PRIMERA
PARTE “LAS
ENSEÑANZAS”
(Una forma yaqui de conocimiento)
VII
(3)
La idea de rechazar la
pipa y salir corriendo cruzó por un segundo en mi mente, pero don Juan exigió
de nuevo -todavía susurrando- que tomara la pipa y fumase. Sus ojos estaban
fijos en mí. Pero su mirada era amistosa, preocupada. Resultaba claro que yo
había hecho la elección largo tiempo atrás, no había más alternativa que hacer
lo que él decía.
Tomé la pipa y casi la
dejé caer. ¡Estaba caliente! Me la llevé a la boca con gran cuidado porque
imaginé que su calor sería insoportable. Pero no sentí calor alguno.
Don Juan me indicó
inhalar. El humo fluyó entrando en mi boca y pareció circular allí. Sentí como
si tuviera la boca llena de masa. El símil se me ocurrió aunque nunca había
tenido la boca llena de masa. El humo era también como mentol, y el interior de
mi boca se enfrió de repente. La sensación fue refrescante.
-¡Otra vez! ¡Otra vez!
-oí susurrar a don Juan. Yo sentía que el humo se filtraba libremente dentro de
mi cuerpo, casi sin mi control. No necesité más apremio de don Juan.
Mecánicamente seguí inhalando.
De pronto don Juan se inclinó
y me quitó la pipa de las manos.

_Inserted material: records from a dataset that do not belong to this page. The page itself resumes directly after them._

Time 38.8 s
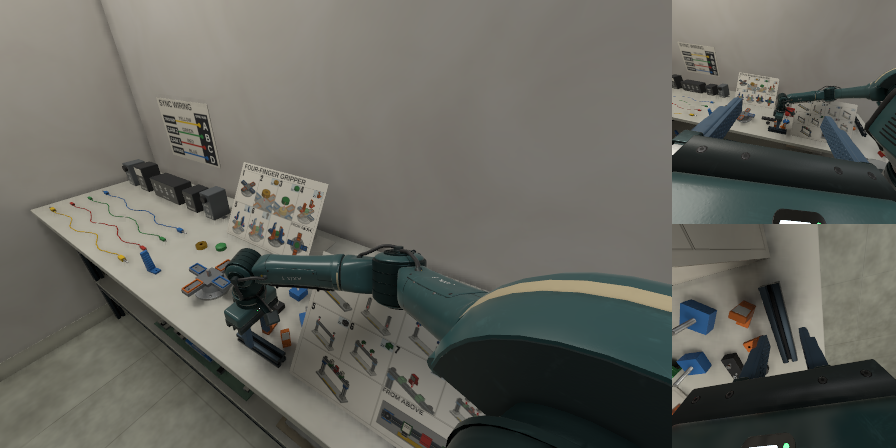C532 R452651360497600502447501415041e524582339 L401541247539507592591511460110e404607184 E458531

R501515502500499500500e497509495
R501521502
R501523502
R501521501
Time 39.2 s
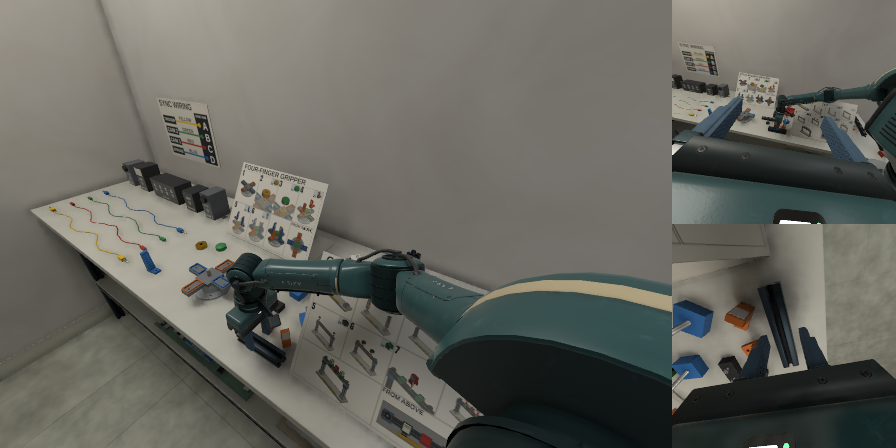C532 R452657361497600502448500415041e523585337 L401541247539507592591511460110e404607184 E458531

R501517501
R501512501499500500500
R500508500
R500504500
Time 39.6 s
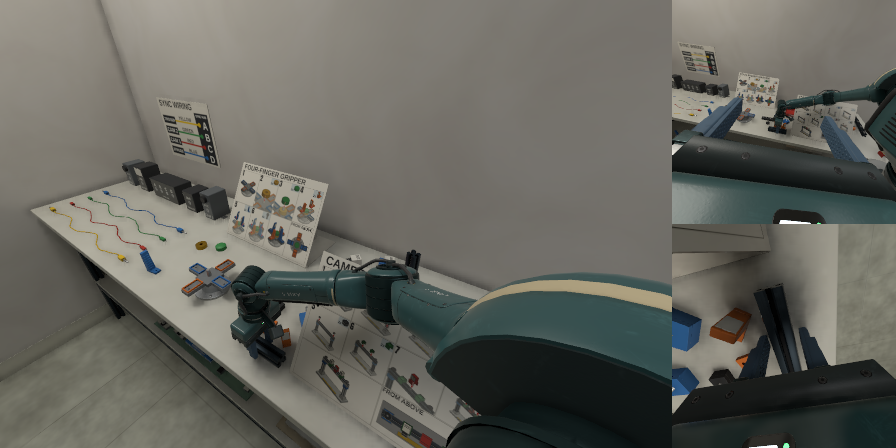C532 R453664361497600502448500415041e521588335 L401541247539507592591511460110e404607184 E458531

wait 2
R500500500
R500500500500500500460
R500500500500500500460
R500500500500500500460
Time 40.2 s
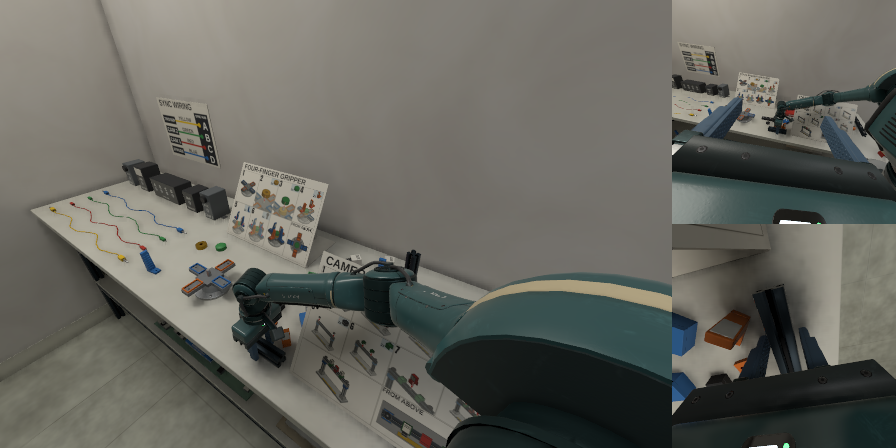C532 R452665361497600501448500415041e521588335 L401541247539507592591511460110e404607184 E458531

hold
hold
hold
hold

Con golpes suaves vació la ceniza en el plato
de las brasas, luego se mojó el dedo con saliva y le dio vueltas dentro del
cuenco para limpiar las paredes de este. Sopló repetidas veces a través del
tallo. Lo vi devolver la pipa a su funda. Sus acciones retenían mi interés.
Cuando hubo limpiado y
guardado la pipa, me miró, y por vez primera advertí que todo mi cuerpo se
hallaba insensible, mentolado. Me pesaba el rostro y me dolían las quijadas. No
podía tener cerrada la boca, pero no había flujo de saliva. Mi boca ardía de
tan seca, y sin embargo yo no tenía sed. Empecé a percibir un calor insólito
encima de toda mi cabeza. ¡Un calor frío! Cada vez que exhalaba, el aliento
parecía cortarme los orificios nasales y el labio superior. Pero no quemaba;
dolía como un trozo de hielo.
Don Juan estaba sentado
junto a mí, a mi derecha, y sin moverse sostenía contra el suelo la funda de la
pipa, como impidiéndole elevarse. Mis manos pesaban. Los brazos se me vencían,
tirando de los hombros hacia abajo. Mi nariz chorreaba. La limpié con el dorso
de la mano ¡y se borró mi labio superior! Enjuagué mi cara y toda la carne
desapareció. ¡Estaba derritiéndome! Sentí que mi carne en verdad se fundía.
Levantándome de un salto, traté de agarrar algo -cualquier cosa- para
sostenerme. Experimentaba un terror nunca antes sentido. Aferré una enorme
estaca que don Juan tiene clavada en el piso, en el centro de su cuarto. Permanecí
allí en pie un momento; luego me volvía a mirarlo. Seguía sentado, inmóvil,
deteniendo la pipa, mirándome con fijeza.
Mi aliento era
dolorosamente cálido (¿o frío?). Me asfixiaba. Incliné la cabeza hacia adelante
para apoyarla en la estaca, pero al parecer no di en ella: mi cabeza siguió descendiendo
más allá del punto donde se encontraba la estaca. Me detuve casi llegando al suelo. Me
enderecé. ¡La estaca estaba allí frente a mis ojos! Intenté nuevamente apoyar
en ella la cabeza. Traté de controlarme y de estar consciente, y mantuve los
ojos abiertos al inclinarme para tocar la estaca con la frente. Se hallaba a
unos centímetros de mis ojos, pero al poner la cabeza contra ella tuve la
extraña sensación de estar atravesándola.
Buscando desesperadamente
una explicación racional, concluí que mis ojos estaban alterando la distancia,
y que la estaca debía hallarse a tres metros, aunque yo la viera frente a mi
cara. Entonces concebí otra forma lógica y racional de corroborar la posición
de la estaca. Empecé a caminar de lado en torno a ella, paso a pasito. Mi idea
era que, rodeando así la estaca, no me sería en forma alguna describir un
círculo mayor de metro y medio en diámetro; si la estaca se encontraba en
realidad a tres metros de mí, o afuera de mi alcance, llegaría el momento en
que yo le diera la espalda. Confiaba en que, en ese instante, la estaca se
desvanecería, porque de hecho estaba detrás de mí.
Procedí entonces a rodear
la estaca, pero durante toda la vuelta siguió frente a mis ojos. En un arranqué
de ira la agarré con ambas manos, pero mis manos la atravesaron. Estaba
agarrando el aire. Calculé cuidadosamente la distancia hasta la estaca, Concluí
que sería menos de un metro. Es decir, mis ojos la percibían como un metro.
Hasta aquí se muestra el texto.